31日、滋賀県大津市ではドライブレコーダーが暑さで機能停止に。暑さで車の故障が急増しているのです。

30日、兵庫県西宮市にある住宅街では車の点検作業が。

【セイビー 川端裕也整備士】「バッテリーがどうしても夏になると上がりやすい」

出張整備を行うこちらの会社では、今の時期、修理の依頼が去年に比べ4割増え、車の点検は倍以上に。

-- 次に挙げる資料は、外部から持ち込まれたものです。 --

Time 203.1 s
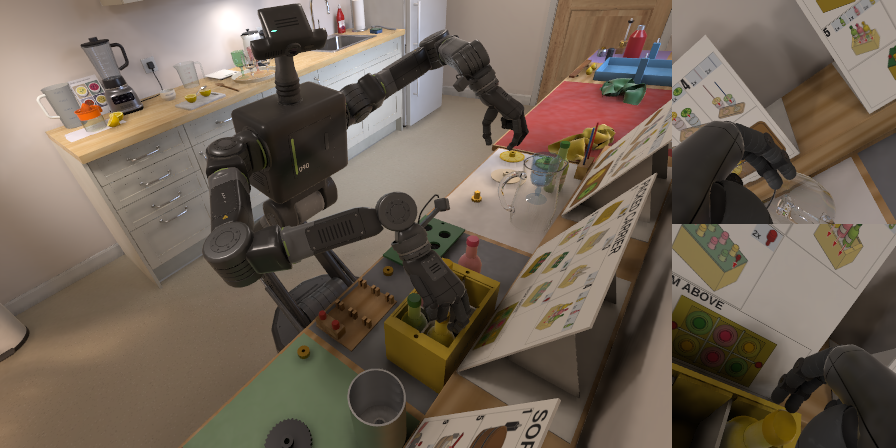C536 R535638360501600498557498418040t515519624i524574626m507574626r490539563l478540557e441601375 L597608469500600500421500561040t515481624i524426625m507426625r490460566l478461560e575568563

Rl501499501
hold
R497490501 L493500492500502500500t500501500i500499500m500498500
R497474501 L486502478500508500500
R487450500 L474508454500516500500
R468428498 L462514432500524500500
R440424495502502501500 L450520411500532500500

40度を超えるとバッテリーが上がる、発電機の故障、暑さでタイヤが破裂するバーストが増える恐れがあるといいます。

さらには。

【セイビー 川端裕也整備士】「車内で、たまにあるのはライターとか、熱に弱いものが中で爆発して、火災などがあり得る」

これは気温27度での実験映像ですが、モバイルバッテリーなど、リチウムイオン電池の製品は熱に弱く、車内に放置すると…発火します。

気温40度にもなると、こうした発火の危険性も高まるのです。

■レールが熱で伸びゆがむ

そして車だけでなく「列車」にも影響が。暑さが続く中、きょう=31日、線路上で点検が行われていました。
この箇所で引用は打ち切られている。